Executive members of the ruling alliance on April 8 grew angry over a newspaper report that said the U.S. is getting even more specific in its suggestions on how Japan should fix its ailing economy.

A Japanese newspaper reported that U.S. Treasury Secretary Robert Rubin urged that the consumption tax be scaled back to 3 percent when he met with former Prime Minister Kiichi Miyazawa during Miyazawa's visit to the U.S. early last month.

It also reported that U.S. Ambassador to Japan Thomas Foley asked LDP Secretary General Koichi Kato whether it is possible to lower the tax rate. Kato denied the report.

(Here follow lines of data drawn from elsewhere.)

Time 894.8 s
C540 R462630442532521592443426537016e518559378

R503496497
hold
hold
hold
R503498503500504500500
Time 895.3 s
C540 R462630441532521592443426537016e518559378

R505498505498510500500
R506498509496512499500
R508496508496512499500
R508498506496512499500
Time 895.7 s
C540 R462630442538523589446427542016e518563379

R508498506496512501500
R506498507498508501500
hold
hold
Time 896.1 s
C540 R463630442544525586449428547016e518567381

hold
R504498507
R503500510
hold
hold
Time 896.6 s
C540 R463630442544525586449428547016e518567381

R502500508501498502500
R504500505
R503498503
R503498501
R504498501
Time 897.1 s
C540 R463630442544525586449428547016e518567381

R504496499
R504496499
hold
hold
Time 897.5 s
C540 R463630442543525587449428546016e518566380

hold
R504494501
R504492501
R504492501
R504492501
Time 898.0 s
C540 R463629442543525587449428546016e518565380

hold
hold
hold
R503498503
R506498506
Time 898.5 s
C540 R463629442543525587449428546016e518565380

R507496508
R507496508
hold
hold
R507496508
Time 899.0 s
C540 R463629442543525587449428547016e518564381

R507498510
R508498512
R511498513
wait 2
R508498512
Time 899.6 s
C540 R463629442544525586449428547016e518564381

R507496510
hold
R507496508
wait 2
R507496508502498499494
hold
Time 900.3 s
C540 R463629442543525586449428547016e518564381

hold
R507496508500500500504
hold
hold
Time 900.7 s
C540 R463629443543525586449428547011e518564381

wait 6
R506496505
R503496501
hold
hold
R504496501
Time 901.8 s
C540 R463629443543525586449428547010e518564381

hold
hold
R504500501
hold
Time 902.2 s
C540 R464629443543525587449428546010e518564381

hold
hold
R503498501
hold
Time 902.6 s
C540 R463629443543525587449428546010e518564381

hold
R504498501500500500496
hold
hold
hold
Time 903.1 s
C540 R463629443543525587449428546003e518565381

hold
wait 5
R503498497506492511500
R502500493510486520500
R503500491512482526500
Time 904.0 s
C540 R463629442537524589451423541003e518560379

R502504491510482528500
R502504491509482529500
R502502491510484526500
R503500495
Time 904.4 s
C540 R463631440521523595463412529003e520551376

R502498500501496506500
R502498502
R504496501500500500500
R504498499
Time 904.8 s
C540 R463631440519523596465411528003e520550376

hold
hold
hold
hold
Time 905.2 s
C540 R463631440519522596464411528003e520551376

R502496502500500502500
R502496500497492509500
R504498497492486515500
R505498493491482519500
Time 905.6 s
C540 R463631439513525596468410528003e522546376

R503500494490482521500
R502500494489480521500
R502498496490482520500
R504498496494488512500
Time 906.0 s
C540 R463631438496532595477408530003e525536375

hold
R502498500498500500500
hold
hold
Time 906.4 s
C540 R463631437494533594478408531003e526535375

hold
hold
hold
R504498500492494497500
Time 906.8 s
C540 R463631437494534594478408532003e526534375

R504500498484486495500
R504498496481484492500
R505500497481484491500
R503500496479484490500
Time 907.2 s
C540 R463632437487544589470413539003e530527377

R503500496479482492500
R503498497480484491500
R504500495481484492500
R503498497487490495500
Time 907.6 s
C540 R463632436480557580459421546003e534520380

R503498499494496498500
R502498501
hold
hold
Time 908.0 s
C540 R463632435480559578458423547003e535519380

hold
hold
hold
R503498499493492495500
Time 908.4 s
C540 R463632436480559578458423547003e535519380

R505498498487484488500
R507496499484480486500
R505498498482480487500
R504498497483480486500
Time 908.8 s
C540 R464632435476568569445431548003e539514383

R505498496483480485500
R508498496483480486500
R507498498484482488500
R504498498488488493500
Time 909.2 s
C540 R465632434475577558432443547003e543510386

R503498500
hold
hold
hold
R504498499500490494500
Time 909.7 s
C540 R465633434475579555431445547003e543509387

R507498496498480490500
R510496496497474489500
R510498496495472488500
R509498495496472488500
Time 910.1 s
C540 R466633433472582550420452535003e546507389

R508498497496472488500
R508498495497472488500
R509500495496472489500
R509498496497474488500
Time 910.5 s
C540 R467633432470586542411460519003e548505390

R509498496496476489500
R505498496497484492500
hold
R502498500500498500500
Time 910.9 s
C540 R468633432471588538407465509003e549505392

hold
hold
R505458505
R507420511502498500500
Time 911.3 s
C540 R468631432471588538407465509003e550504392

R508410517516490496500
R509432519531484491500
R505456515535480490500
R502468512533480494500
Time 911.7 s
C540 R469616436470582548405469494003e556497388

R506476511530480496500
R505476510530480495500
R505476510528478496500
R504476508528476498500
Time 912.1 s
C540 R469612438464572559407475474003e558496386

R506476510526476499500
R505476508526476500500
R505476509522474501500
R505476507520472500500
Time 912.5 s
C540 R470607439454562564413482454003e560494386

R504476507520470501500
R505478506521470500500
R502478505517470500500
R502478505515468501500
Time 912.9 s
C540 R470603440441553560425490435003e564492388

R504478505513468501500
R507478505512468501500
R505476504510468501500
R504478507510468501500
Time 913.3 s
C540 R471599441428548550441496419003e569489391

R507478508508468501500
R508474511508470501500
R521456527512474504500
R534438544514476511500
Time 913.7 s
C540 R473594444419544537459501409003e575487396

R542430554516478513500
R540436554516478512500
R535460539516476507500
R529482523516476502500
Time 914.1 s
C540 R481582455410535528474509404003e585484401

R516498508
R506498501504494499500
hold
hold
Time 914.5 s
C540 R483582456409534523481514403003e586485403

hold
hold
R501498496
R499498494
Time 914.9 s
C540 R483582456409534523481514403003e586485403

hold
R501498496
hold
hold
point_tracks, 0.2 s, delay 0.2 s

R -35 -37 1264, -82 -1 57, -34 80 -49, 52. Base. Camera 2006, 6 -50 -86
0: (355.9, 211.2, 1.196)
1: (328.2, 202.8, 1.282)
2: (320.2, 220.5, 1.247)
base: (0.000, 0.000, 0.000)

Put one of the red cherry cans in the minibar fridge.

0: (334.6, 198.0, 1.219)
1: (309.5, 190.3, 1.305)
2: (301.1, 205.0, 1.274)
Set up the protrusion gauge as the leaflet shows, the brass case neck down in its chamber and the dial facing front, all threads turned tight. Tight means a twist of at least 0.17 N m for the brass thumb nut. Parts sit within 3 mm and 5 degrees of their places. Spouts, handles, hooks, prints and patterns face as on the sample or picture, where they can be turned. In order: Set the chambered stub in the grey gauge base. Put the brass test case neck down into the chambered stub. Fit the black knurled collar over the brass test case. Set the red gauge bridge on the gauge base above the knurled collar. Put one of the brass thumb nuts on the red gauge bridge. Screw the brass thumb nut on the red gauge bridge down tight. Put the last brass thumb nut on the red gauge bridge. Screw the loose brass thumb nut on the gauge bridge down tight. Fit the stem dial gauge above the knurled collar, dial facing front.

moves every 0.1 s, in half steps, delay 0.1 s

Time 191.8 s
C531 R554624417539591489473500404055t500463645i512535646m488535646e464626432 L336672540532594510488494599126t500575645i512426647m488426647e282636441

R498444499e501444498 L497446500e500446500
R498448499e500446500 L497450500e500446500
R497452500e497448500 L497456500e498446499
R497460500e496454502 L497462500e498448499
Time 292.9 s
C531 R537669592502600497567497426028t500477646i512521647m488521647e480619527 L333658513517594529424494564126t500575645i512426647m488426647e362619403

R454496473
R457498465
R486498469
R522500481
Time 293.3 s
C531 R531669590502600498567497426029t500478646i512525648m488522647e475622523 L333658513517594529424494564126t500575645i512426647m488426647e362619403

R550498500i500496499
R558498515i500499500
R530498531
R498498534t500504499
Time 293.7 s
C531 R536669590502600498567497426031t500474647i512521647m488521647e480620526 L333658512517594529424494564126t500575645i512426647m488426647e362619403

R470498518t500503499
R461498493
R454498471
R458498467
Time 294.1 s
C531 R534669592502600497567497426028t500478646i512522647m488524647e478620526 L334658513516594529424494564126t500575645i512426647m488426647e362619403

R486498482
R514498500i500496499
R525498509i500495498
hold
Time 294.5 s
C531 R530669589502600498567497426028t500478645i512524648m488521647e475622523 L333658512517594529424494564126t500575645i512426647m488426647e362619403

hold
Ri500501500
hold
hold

Kato also said he has asked Miyazawa if Rubin had made such remark, but Miyazawa declined to reveal the details of his discussion with Rubin. When the consumption tax was increased to 5 percent in April 1997, Japan's already frail economy began on a steep descent.

Now, with calls mounting both domestically and internationally for Japan to take more vigorous economic stimulus measures, frustration among officials in the ruling Liberal Democratic Party is increasing.

Anger was vented the same day in a meeting of the LDP and its two non-Cabinet allies -- the Social Democratic Party and New Party Sakigake. LDP policy affairs chief Taku Yamasaki told the meeting that if Rubin had really made such a request, it would mean that the U.S. is interfering in Japan's domestic affairs, according to Kato.

He said the U.S. does not understand the sensitivity of the consumption tax issue, saying that prime ministers had to step down amid arguments over the tax's introduction.